Türkiye’nin mecburiyetleri, Türk Ordusunun bu cendereden çıkacağı ve kaçınılmaz olarak bu
süreci kuvvetlenerek atlatacağı yargısını içerisinde taşıyor. Güçlü Türkiye, güçlü Türk
Ordusu’na mecburdur. Orduyu, düşman programlarla yeniden yapılandıran “akılsızlaşma” bu
ters gidişi sürdüremez. 24 Ağustos’tan sonra Türkiye’nin önündeki yol Güçlü Ordu, Üretim
Ekonomisi ve Milli Hükmettir.
Dip Notlar:
1 Friedrich Engels, Ailenin, Özel Mülkiyetin ve Devletin Kökeni, Sol Yayınları,
Ankara: 2005
2 Lenin, Devlet ve İhtilal, Bilim ve Sosyalizm Yayınları, Ankara: 1994.
3 Talât Tekin, Orhon Yazıtları, Türk Dil Kurumu Yayınları, Ankara: 2010, s. 55-57.
4 Orhan Şaik Gökyay, Dedem Korkudun Kitabı, Kabalcı Yayınları, İstanbul: 2006, s.
59-90.
5 A.g.e., s. 39-58.
6 N. V. Yeliseyeva, Yakın Çağlar Tarihi, Yordam Kitap, İstanbul: Ekim 2010.
7 Michel Beaud, Kapitalizmin Tarihi 1500-2010, Yordam Kitap, İstanbul: Ekim 2015.
8 Osmanlı’da halk silahlı gücün dışındadır; silahlı güç belli bir sınıfın tekelidir. Merkezi
ordu üretimden kopuktur, halkla kan bağı yoktur.

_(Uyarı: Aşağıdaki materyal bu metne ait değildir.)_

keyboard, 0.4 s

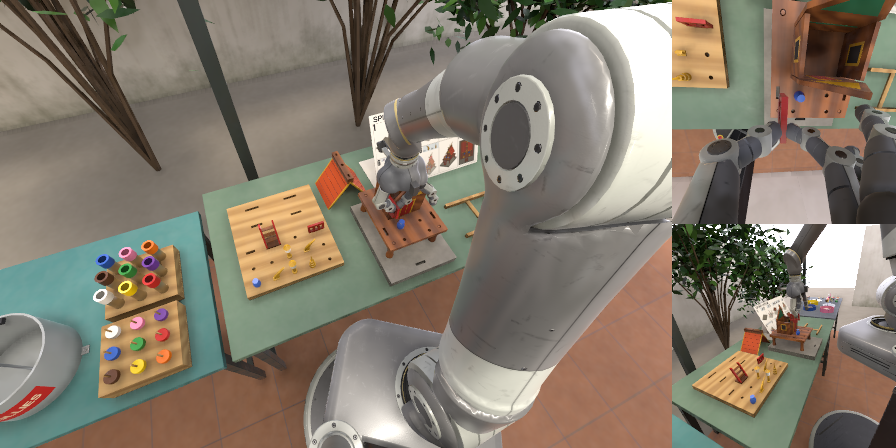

Osmanlı Ordusu’nun başlı başına bir
sınıf haline geldiği söylenebilir.
9 Mehmet Perinçek, Atatürk’ün Sovyetler’le Görüşmeleri, Kaynak Yayınları, İstanbul:
2007, s.325.
10 Doğu Perinçek, Türk Ordusu Kuşatmayı Nasıl Yaracak, Kaynak Yayınları, İstanbul:
2012.
11 Samir Amin, Liberal Virüs –Sürekli Savaş ve Dünyanın Amerikanlaştırılması-,
Yordam Kitap, İstanbul: Mart 2016
Not: Teori dergisinin Eylül 2016 tarihinde yayınlanan bu makale bazı eklerle yayınlanıyor.